About four weeks after surgery I got into an Uber and the first thing the driver said was: “How was school today?” .

One day during those first couple weeks, I was syringing a thick soup when the catheter tip came unattached and the soup exploded out of the end of the syringe, coating my glasses and my whole face in ginger turmeric chicken soup.

I started laughing, but then the laughing hurt my face, which felt like it was concrete cracking.

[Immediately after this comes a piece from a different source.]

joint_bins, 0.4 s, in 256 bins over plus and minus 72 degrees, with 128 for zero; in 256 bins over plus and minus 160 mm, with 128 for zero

How long was I going to be like this?.

I started crossing off the days to stay sane, marking the various checkpoints along the way but also keeping track of how long I can go without having a meltdown.

A week after surgery, I could syringe thicker shakes with ice cream and peanut butter and watery mashed potatoes.

We saw the musical Six, because it has a run time of only 80 minutes with no intermission, meaning I could make it through without needing to eat anything. .

My surgeon said the first two weeks would be the worst, and he was right.

My congestion cleared up and I could breathe through my nose so well it was painful.

Is this what it feels like to breathe.

After two weeks, I could at least drink out of a cup, which meant I was done with the damn syringes.

I still couldn’t figure out how to close my mouth by using my actual jaw muscles (I had to use my hand to push my chin back into my neck to force my lower jaw into place) but I could at least go on walks with my smoothies and avoid the weird stares that came when I sat on a park bench and drank out of a big syringe.

My surgeon said I could start trying to use a spoon but I felt like I was nowhere near opening wide enough for that.

Surely I’d be able to open wide enough in four days’ time.

At my third appointment, about three and a half weeks out, my surgeon said I could move to a semi-solid diet, like soft bread, potatoes, oatmeal, small pasta, if I was able to open wide enough for it.

You looked like you were ready to go to bed last time.”.

I get the splint removed in five days (eight weeks post-surgery) and as far as I’m concerned that is when my life will begin again. 

It was the most exciting thing to happen to me in weeks

I took five weeks of medical leave and needed every minute of it, but I’m not used to being so unproductive

It’s been hard to get back into my work, and hard to focus on anything for long enough to make progress on it

But I felt like if I could finish this jaw blog, I could probably remember how to do my job. 

The hardest part about this long recovery period is that all of my friends have had the audacity to continue living their lives and traveling and having a good time

I looked at my profile in the mirror last week and I have a chin, which is very cool

I was tired all day long and feeling really stuck

Summarized by 365NEWSX ROBOTS

RECENT NEWS

SUBSCRIBE

Get monthly updates and free resources.